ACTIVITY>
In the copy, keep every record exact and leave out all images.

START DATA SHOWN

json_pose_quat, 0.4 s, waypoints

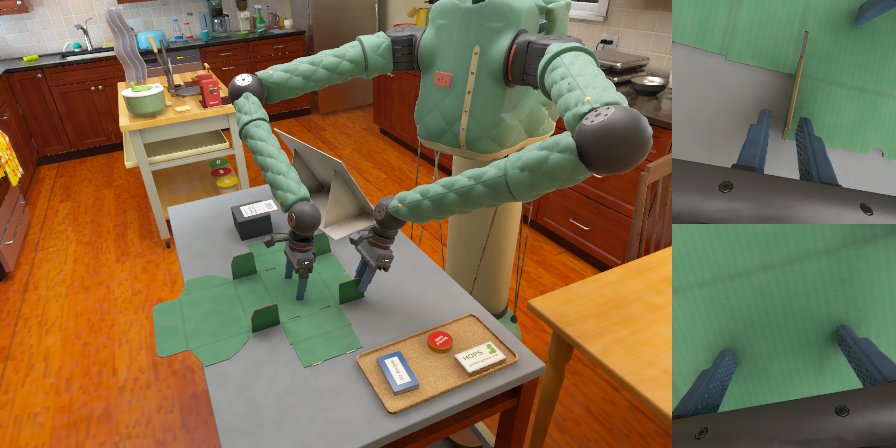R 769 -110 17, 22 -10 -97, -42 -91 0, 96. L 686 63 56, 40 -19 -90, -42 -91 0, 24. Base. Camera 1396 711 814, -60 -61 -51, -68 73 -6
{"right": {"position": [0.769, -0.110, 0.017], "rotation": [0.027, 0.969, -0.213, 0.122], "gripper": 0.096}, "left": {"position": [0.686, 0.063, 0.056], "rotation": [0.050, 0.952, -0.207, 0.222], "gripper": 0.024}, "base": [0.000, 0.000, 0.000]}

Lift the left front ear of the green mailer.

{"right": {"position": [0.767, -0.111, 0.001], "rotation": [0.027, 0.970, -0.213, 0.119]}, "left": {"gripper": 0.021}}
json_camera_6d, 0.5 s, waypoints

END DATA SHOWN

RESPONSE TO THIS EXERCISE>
json_pose_quat, 0.4 s, waypoints

R 769 -110 17, 22 -10 -97, -42 -91 0, 96. L 686 63 56, 40 -19 -90, -42 -91 0, 24. Base. Camera 1396 711 814, -60 -61 -51, -68 73 -6
{"right": {"position": [0.769, -0.110, 0.017], "rotation": [0.027, 0.969, -0.213, 0.122], "gripper": 0.096}, "left": {"position": [0.686, 0.063, 0.056], "rotation": [0.050, 0.952, -0.207, 0.222], "gripper": 0.024}, "base": [0.000, 0.000, 0.000]}

Lift the left front ear of the green mailer.

{"right": {"position": [0.767, -0.111, 0.001], "rotation": [0.027, 0.970, -0.213, 0.119]}, "left": {"gripper": 0.021}}
json_camera_6d, 0.5 s, waypoints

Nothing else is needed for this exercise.